Economic Substance Regulations – Introduction
On October 15, 2024, the UAE Ministry of Finance officially announced the cancellation of the Economic Substance Regulations (ESR).
This significant development follows the introduction of the Federal Corporate Tax (CT) Law and marks a pivotal shift in the regulatory landscape for businesses operating in the UAE.
The cancellation was formalised through Cabinet Resolution No. (98) of 2024, which amends the earlier provisions of Cabinet Resolution No. (57) of 2020 on Economic Substance Requirements.
This article explores the background, implications, and key provisions of the latest resolution.
Background: Economic Substance Regulations in the UAE
The Economic Substance Regulations were initially introduced on April 30, 2019, through Cabinet Resolution No. 31 of 2019, as part of the UAE’s commitment to the OECD Inclusive Framework on BEPS and to address the EU’s concerns about the UAE’s tax framework.

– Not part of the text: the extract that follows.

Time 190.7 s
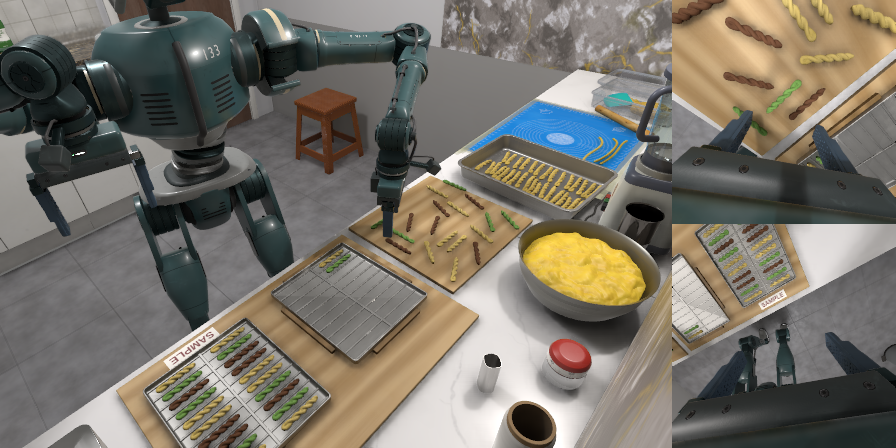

This move aimed to ensure that the UAE was removed from the EU’s list of non-cooperative jurisdictions for tax purposes (EU Blacklist), which occurred on October 10, 2019.
The regulations required UAE onshore and free zone companies conducting specific “Relevant Activities” to meet an Economic Substance Test by maintaining sufficient substance in the UAE.

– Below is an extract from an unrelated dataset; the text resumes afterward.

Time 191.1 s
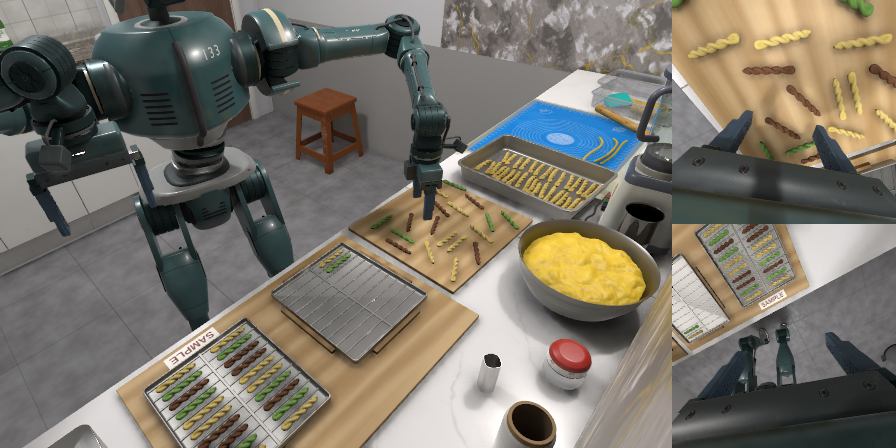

However, with the advent of the Federal CT Law, the relevance of ESR has diminished, leading to its eventual withdrawal.
Key Provisions of Cabinet Resolution No. (98) of 2024
Applicability of ESR
The new resolution limits the applicability of ESR to fiscal years beginning January 1, 2019, and ending December 31, 2022.
For financial years commencing after December 31, 2022, UAE entities are no longer required to comply with ESR obligations, including filing notifications or reports.
Administrative Penalties Cancelled
Penalties imposed for non-compliance with ESR obligations for financial years beginning after December 31, 2022, have been revoked.
The Federal Tax Authority (FTA) will refund fines already paid, and procedures for claiming these refunds are expected to be announced soon.
ESR Audits for the Effective Period
Although ESR obligations have ended for financial years after December 31, 2022, businesses must retain documentation for ESR submissions made during the effective period (2019–2022).
The FTA continues to audit filings for this period, and entities should be prepared for such reviews.
Implications for UAE Businesses
Transition to the UAE CT Regime
With the cessation of ESR, businesses can now direct their focus toward compliance with the UAE CT Law.
Clarifications on administrative procedures for penalties and filings related to the post-ESR period are anticipated.
Refund of Penalties and Closure of Grievances
Entities that have paid fines or filed appeals for fiscal years ending after December 31, 2022, can seek refunds and expect the resolution of their grievances.
Businesses should monitor updates from the FTA on refund procedures.
Documentation and Compliance
For the ESR period (2019–2022), entities should maintain proper records of filings and ensure readiness for potential audits.
Economic Substance Regulations – Conclusion
The cancellation of ESR signifies a shift in the UAE’s approach to economic regulation, reflecting the evolving tax framework under the UAE CT Law.
Businesses must align their operations with the new regulatory requirements while addressing any residual ESR obligations for the 2019–2022 period.